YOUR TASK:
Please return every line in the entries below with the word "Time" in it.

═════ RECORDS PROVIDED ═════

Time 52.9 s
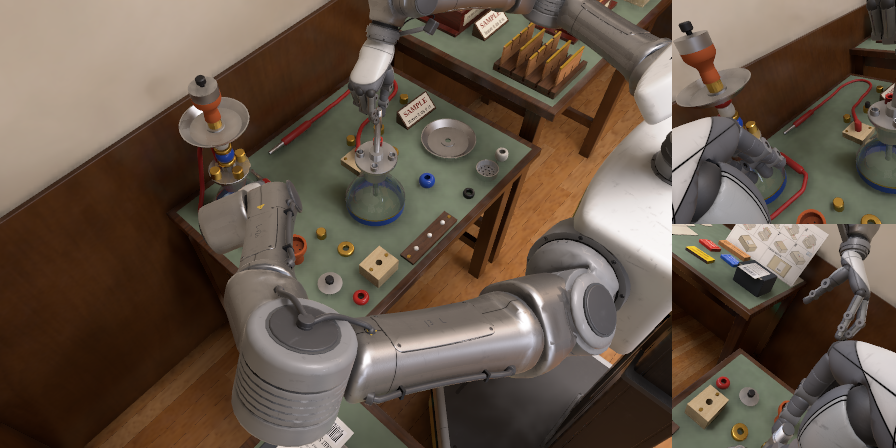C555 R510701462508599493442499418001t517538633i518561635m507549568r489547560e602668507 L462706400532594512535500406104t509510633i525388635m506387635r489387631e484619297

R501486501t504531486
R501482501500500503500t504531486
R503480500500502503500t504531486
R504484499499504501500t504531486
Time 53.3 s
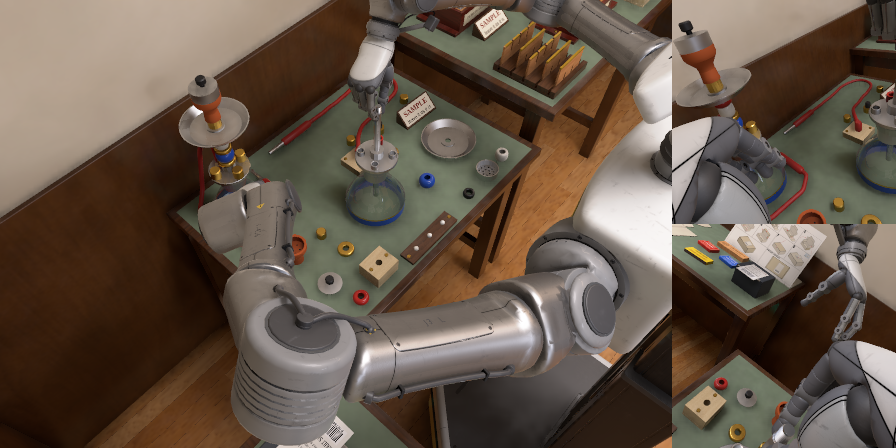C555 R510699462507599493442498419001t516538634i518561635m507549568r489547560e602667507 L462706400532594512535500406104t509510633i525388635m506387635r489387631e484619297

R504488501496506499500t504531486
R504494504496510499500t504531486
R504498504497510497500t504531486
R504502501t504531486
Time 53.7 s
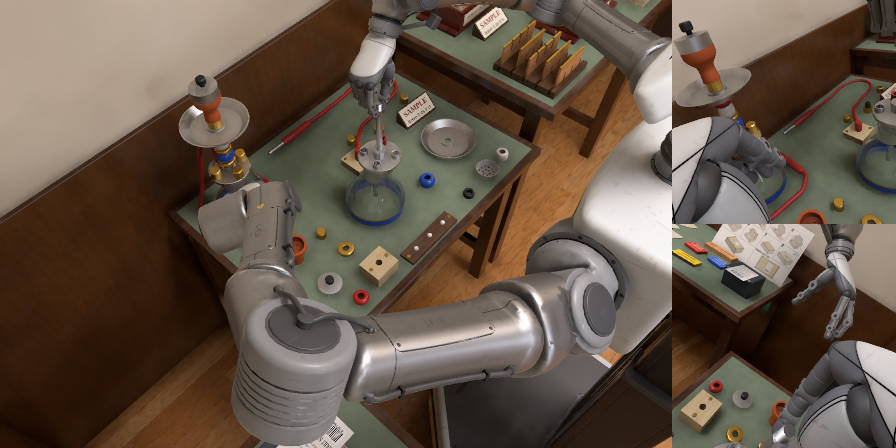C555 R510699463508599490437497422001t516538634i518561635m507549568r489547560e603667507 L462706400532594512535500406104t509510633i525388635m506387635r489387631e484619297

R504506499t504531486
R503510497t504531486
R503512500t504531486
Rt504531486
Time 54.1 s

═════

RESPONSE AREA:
Time 52.9 s
Time 53.3 s
Time 53.7 s
Time 54.1 s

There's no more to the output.